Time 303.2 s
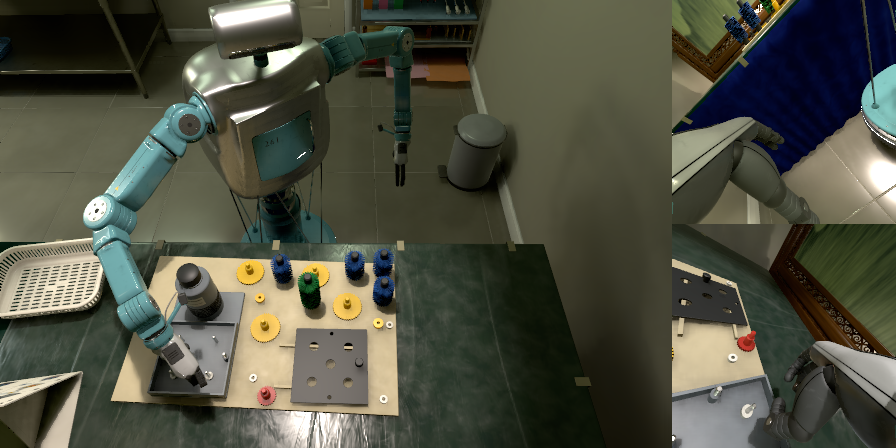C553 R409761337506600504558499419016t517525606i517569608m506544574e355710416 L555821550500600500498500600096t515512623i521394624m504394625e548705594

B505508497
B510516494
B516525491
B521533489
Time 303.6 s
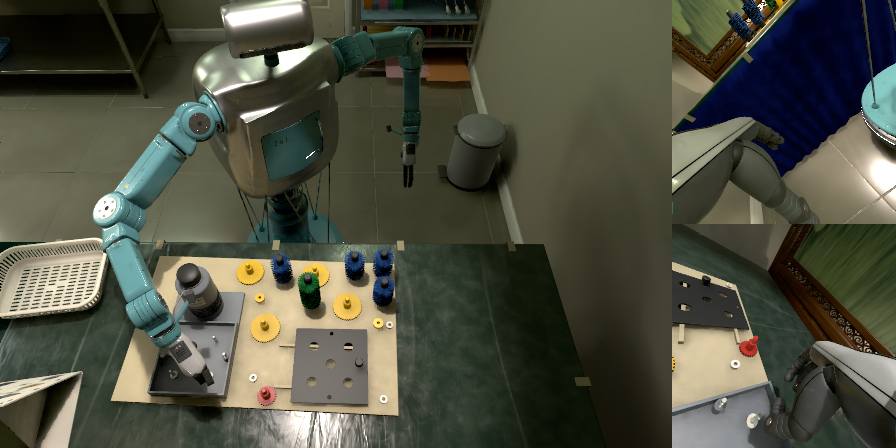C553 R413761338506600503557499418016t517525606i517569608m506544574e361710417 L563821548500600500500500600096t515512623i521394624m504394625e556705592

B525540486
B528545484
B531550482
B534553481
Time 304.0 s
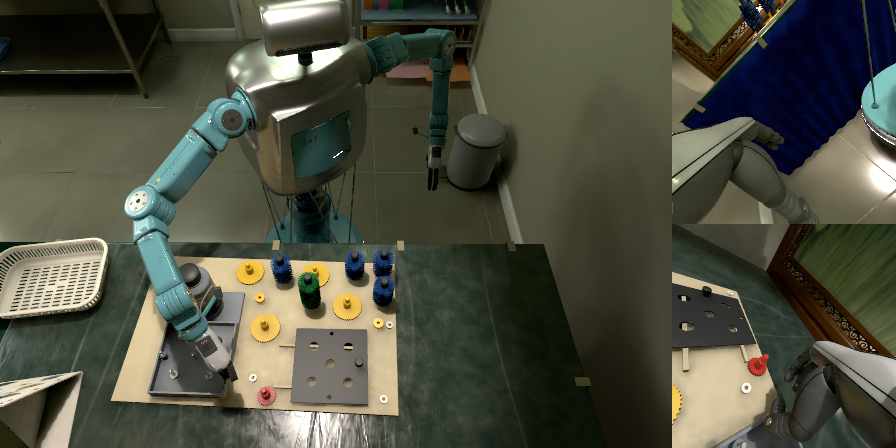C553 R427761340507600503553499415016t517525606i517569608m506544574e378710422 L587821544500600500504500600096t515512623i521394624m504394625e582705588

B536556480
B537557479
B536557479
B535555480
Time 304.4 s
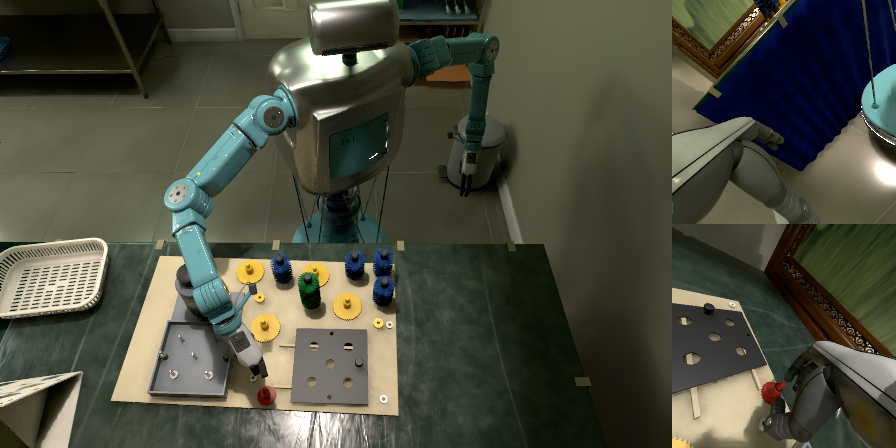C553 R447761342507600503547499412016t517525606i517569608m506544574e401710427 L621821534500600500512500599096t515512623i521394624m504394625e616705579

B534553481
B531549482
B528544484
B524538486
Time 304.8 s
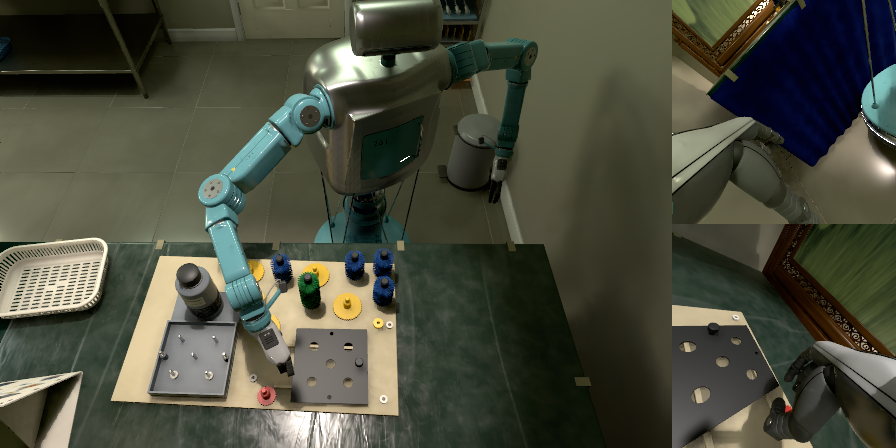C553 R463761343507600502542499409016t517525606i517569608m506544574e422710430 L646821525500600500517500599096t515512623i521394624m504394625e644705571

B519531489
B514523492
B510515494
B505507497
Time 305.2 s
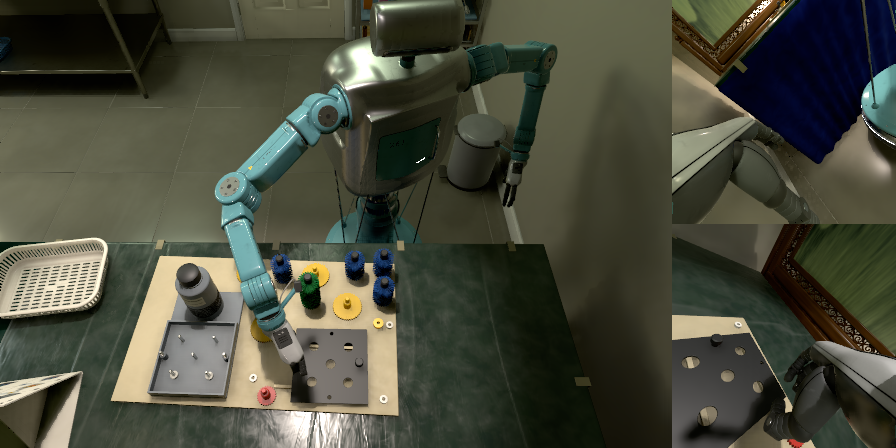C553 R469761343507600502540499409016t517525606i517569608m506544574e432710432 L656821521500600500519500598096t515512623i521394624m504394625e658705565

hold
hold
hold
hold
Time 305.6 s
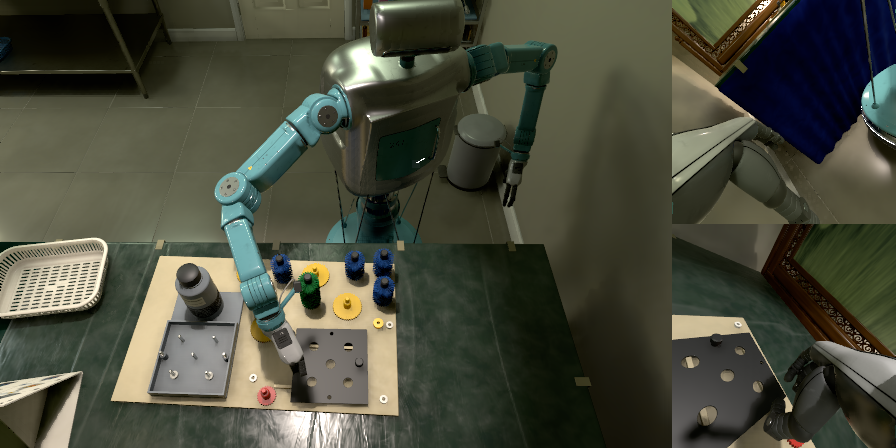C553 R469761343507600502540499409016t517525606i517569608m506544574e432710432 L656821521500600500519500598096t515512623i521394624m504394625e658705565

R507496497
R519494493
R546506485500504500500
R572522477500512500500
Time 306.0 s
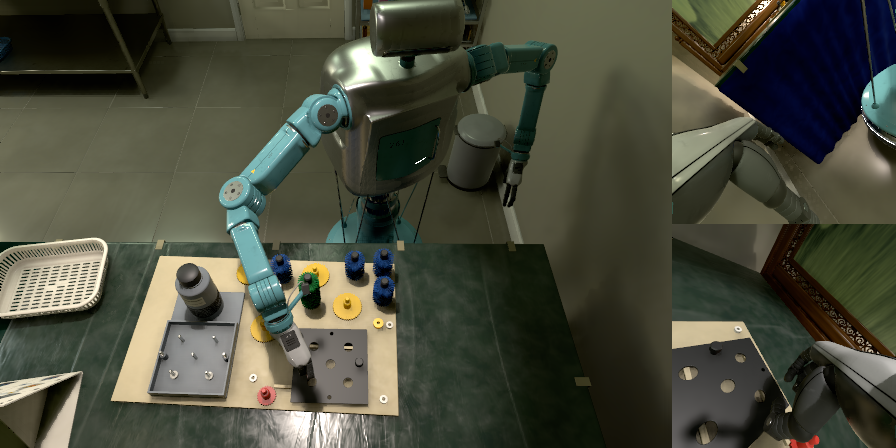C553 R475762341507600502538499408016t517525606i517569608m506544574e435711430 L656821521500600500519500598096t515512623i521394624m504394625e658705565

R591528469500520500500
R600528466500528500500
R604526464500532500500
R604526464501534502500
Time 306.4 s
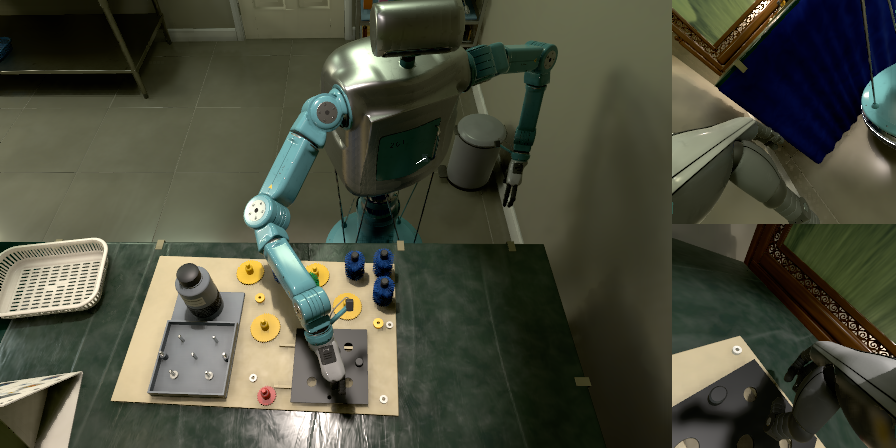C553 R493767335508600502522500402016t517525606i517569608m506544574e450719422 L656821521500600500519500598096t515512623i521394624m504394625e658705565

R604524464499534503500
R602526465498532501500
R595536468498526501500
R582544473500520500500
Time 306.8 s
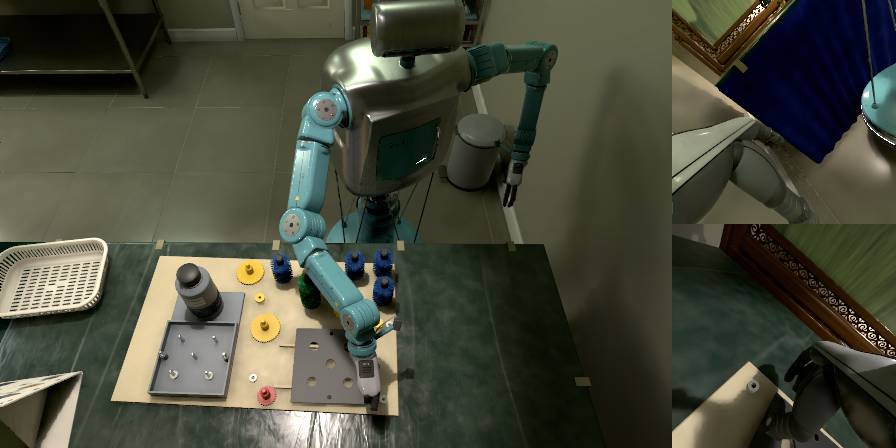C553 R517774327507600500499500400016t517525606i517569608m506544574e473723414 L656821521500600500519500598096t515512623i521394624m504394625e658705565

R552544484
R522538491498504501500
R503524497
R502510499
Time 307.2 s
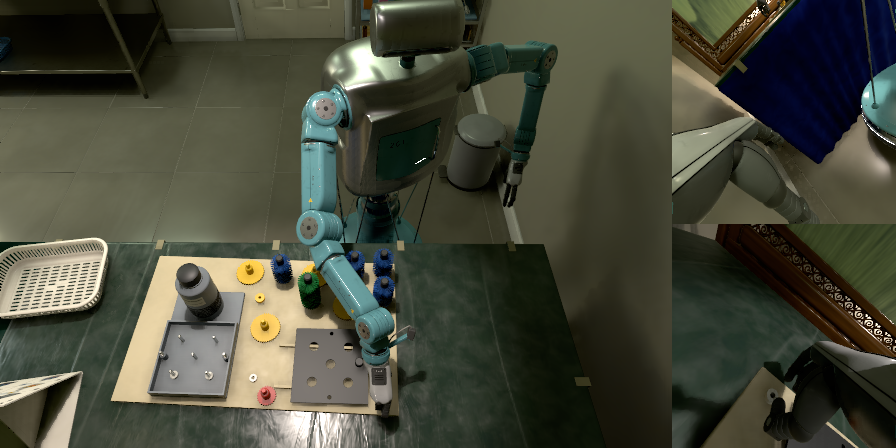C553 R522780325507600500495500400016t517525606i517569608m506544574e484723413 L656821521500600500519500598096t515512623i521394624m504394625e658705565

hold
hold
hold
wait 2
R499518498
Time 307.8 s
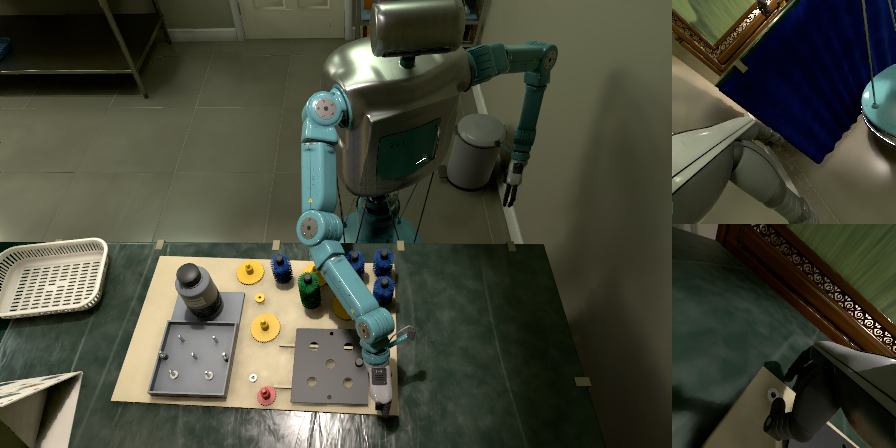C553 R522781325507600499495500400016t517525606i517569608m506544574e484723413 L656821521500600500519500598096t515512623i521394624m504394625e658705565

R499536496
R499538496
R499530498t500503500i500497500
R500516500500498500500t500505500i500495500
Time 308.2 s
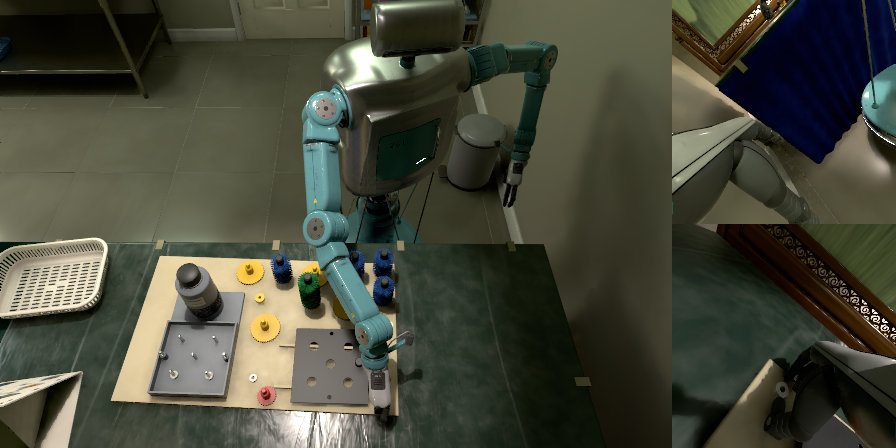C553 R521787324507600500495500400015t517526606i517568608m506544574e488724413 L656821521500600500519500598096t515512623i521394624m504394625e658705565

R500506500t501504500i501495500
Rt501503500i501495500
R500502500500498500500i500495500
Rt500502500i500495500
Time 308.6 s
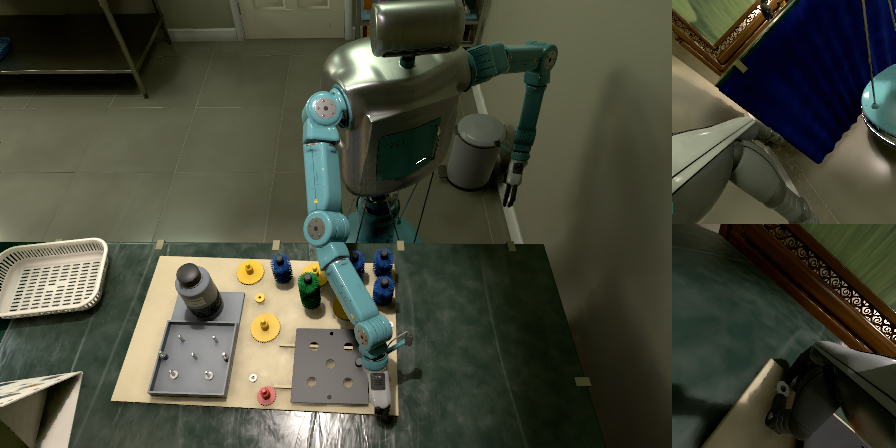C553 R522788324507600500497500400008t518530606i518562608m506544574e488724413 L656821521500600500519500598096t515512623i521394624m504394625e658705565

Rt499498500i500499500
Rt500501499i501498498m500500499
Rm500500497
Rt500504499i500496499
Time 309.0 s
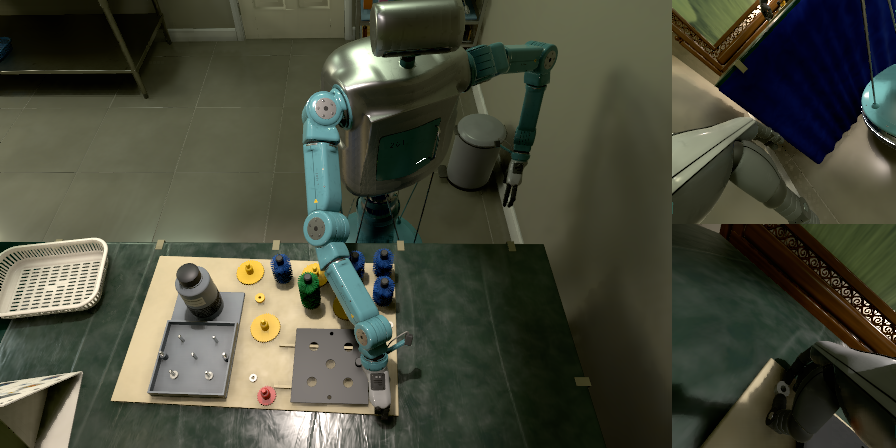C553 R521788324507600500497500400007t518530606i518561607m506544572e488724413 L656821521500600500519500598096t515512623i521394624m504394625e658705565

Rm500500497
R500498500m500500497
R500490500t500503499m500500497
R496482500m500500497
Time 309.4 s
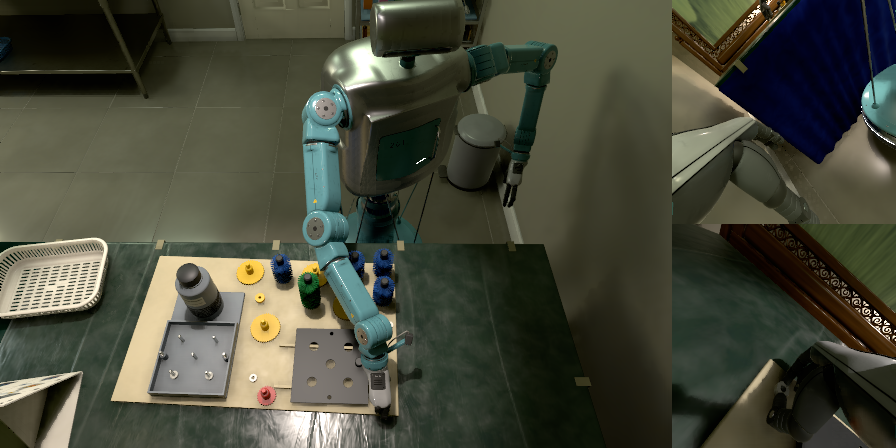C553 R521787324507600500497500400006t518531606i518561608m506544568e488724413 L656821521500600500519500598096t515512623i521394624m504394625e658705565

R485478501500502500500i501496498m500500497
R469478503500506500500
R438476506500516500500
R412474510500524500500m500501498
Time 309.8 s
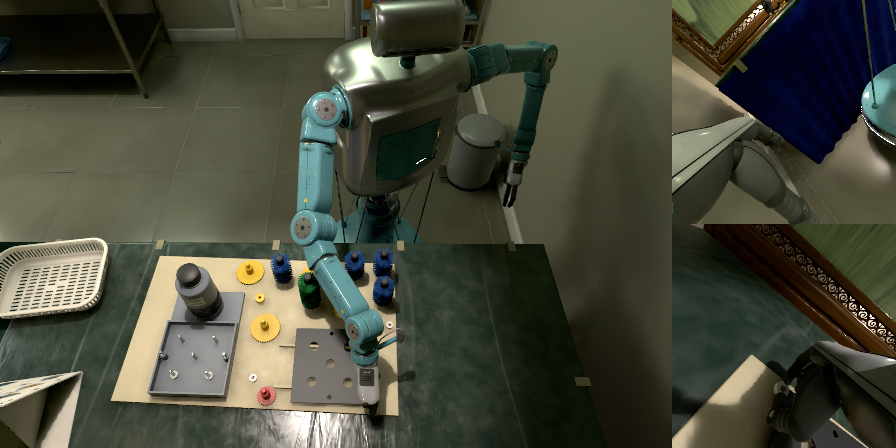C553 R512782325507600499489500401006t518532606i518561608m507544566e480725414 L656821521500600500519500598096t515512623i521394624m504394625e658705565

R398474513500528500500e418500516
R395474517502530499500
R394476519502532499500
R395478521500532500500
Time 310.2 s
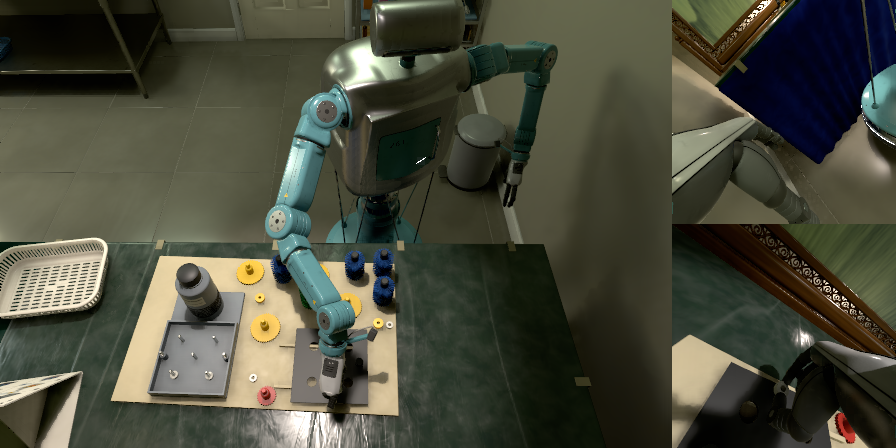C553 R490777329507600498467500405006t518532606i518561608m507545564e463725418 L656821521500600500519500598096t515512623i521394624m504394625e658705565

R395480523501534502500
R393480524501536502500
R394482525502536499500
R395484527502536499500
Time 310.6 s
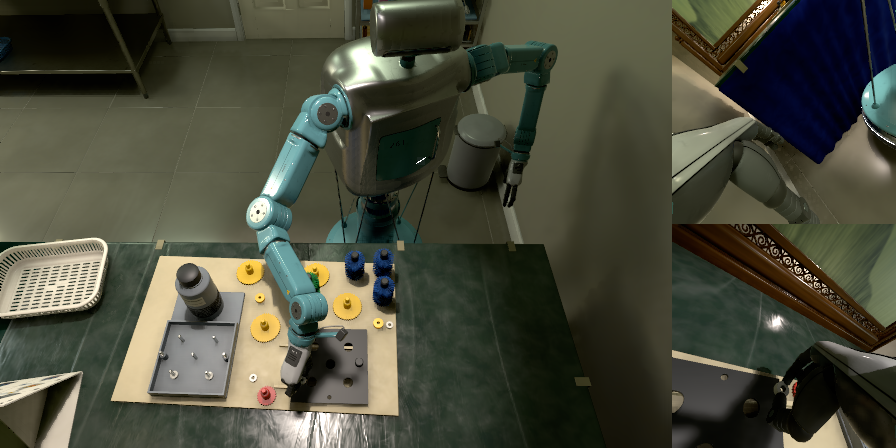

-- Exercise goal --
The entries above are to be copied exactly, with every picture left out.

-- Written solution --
Time 303.2 s
C553 R409761337506600504558499419016t517525606i517569608m506544574e355710416 L555821550500600500498500600096t515512623i521394624m504394625e548705594

B505508497
B510516494
B516525491
B521533489
Time 303.6 s
C553 R413761338506600503557499418016t517525606i517569608m506544574e361710417 L563821548500600500500500600096t515512623i521394624m504394625e556705592

B525540486
B528545484
B531550482
B534553481
Time 304.0 s
C553 R427761340507600503553499415016t517525606i517569608m506544574e378710422 L587821544500600500504500600096t515512623i521394624m504394625e582705588

B536556480
B537557479
B536557479
B535555480
Time 304.4 s
C553 R447761342507600503547499412016t517525606i517569608m506544574e401710427 L621821534500600500512500599096t515512623i521394624m504394625e616705579

B534553481
B531549482
B528544484
B524538486
Time 304.8 s
C553 R463761343507600502542499409016t517525606i517569608m506544574e422710430 L646821525500600500517500599096t515512623i521394624m504394625e644705571

B519531489
B514523492
B510515494
B505507497
Time 305.2 s
C553 R469761343507600502540499409016t517525606i517569608m506544574e432710432 L656821521500600500519500598096t515512623i521394624m504394625e658705565

hold
hold
hold
hold
Time 305.6 s
C553 R469761343507600502540499409016t517525606i517569608m506544574e432710432 L656821521500600500519500598096t515512623i521394624m504394625e658705565

R507496497
R519494493
R546506485500504500500
R572522477500512500500
Time 306.0 s
C553 R475762341507600502538499408016t517525606i517569608m506544574e435711430 L656821521500600500519500598096t515512623i521394624m504394625e658705565

R591528469500520500500
R600528466500528500500
R604526464500532500500
R604526464501534502500
Time 306.4 s
C553 R493767335508600502522500402016t517525606i517569608m506544574e450719422 L656821521500600500519500598096t515512623i521394624m504394625e658705565

R604524464499534503500
R602526465498532501500
R595536468498526501500
R582544473500520500500
Time 306.8 s
C553 R517774327507600500499500400016t517525606i517569608m506544574e473723414 L656821521500600500519500598096t515512623i521394624m504394625e658705565

R552544484
R522538491498504501500
R503524497
R502510499
Time 307.2 s
C553 R522780325507600500495500400016t517525606i517569608m506544574e484723413 L656821521500600500519500598096t515512623i521394624m504394625e658705565

hold
hold
hold
wait 2
R499518498
Time 307.8 s
C553 R522781325507600499495500400016t517525606i517569608m506544574e484723413 L656821521500600500519500598096t515512623i521394624m504394625e658705565

R499536496
R499538496
R499530498t500503500i500497500
R500516500500498500500t500505500i500495500
Time 308.2 s
C553 R521787324507600500495500400015t517526606i517568608m506544574e488724413 L656821521500600500519500598096t515512623i521394624m504394625e658705565

R500506500t501504500i501495500
Rt501503500i501495500
R500502500500498500500i500495500
Rt500502500i500495500
Time 308.6 s
C553 R522788324507600500497500400008t518530606i518562608m506544574e488724413 L656821521500600500519500598096t515512623i521394624m504394625e658705565

Rt499498500i500499500
Rt500501499i501498498m500500499
Rm500500497
Rt500504499i500496499
Time 309.0 s
C553 R521788324507600500497500400007t518530606i518561607m506544572e488724413 L656821521500600500519500598096t515512623i521394624m504394625e658705565

Rm500500497
R500498500m500500497
R500490500t500503499m500500497
R496482500m500500497
Time 309.4 s
C553 R521787324507600500497500400006t518531606i518561608m506544568e488724413 L656821521500600500519500598096t515512623i521394624m504394625e658705565

R485478501500502500500i501496498m500500497
R469478503500506500500
R438476506500516500500
R412474510500524500500m500501498
Time 309.8 s
C553 R512782325507600499489500401006t518532606i518561608m507544566e480725414 L656821521500600500519500598096t515512623i521394624m504394625e658705565

R398474513500528500500e418500516
R395474517502530499500
R394476519502532499500
R395478521500532500500
Time 310.2 s
C553 R490777329507600498467500405006t518532606i518561608m507545564e463725418 L656821521500600500519500598096t515512623i521394624m504394625e658705565

R395480523501534502500
R393480524501536502500
R394482525502536499500
R395484527502536499500
Time 310.6 s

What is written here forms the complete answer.